By contrast, successive reviews of essential regulations like the birds and habitats directives found that they were compatible with good development. The benefits from investing in green recovery are huge, creating a more resilient economy and improving health, wellbeing and quality of life for millions of people. By considering deregulation and old-fashioned investments, the Government risks going in exactly the wrong direction.

A week for a Green Recovery recovery
Luckily, today’s speech was not the end of the matter.

Next week, the Chancellor is expected to make a series of announcements to help the economy to recover. Turning things around in a week will require a hasty rethink by the Government.

The answers are ready and waiting. Link’s work on frontloading the 25 Year Environment Plan, calls for £14bn investment by our friends at Green Alliance, Greenpeace UK’s manifesto for a green recovery, the recommendations of the Committee on Climate Change; these set a direction to help government get back on track.

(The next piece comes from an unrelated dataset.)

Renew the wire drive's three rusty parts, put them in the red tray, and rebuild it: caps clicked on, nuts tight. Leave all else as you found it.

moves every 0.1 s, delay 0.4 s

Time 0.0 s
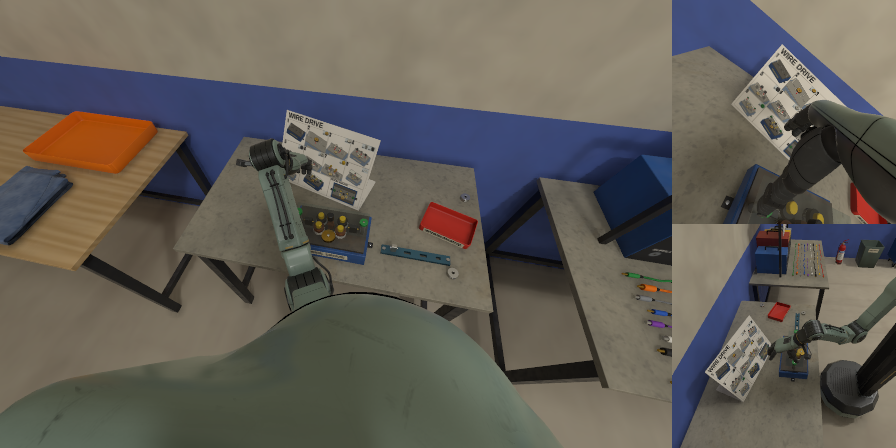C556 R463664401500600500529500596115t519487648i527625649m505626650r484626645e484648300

The Government has borrowed from nature for too long and its ecological debt is running high. The Prime Minister may prefer to keep drawing down natural resources, rather than invest the money we need for a green recovery, thinking that it is the easy option. But he would be wrong. Our environment can’t keep endlessly providing without payback.

Nature is a loan shark. Borrow too much for too long and the interest rate will be high, paid in fire, flood, lives and livelihoods. Much better to invest in a green recovery now than for us all to pay the price later.

Richard Benwell, CEO, Wildlife and Countryside Link

The opinions expressed in this blog are the author's and not necessarily those of the wider Link membership.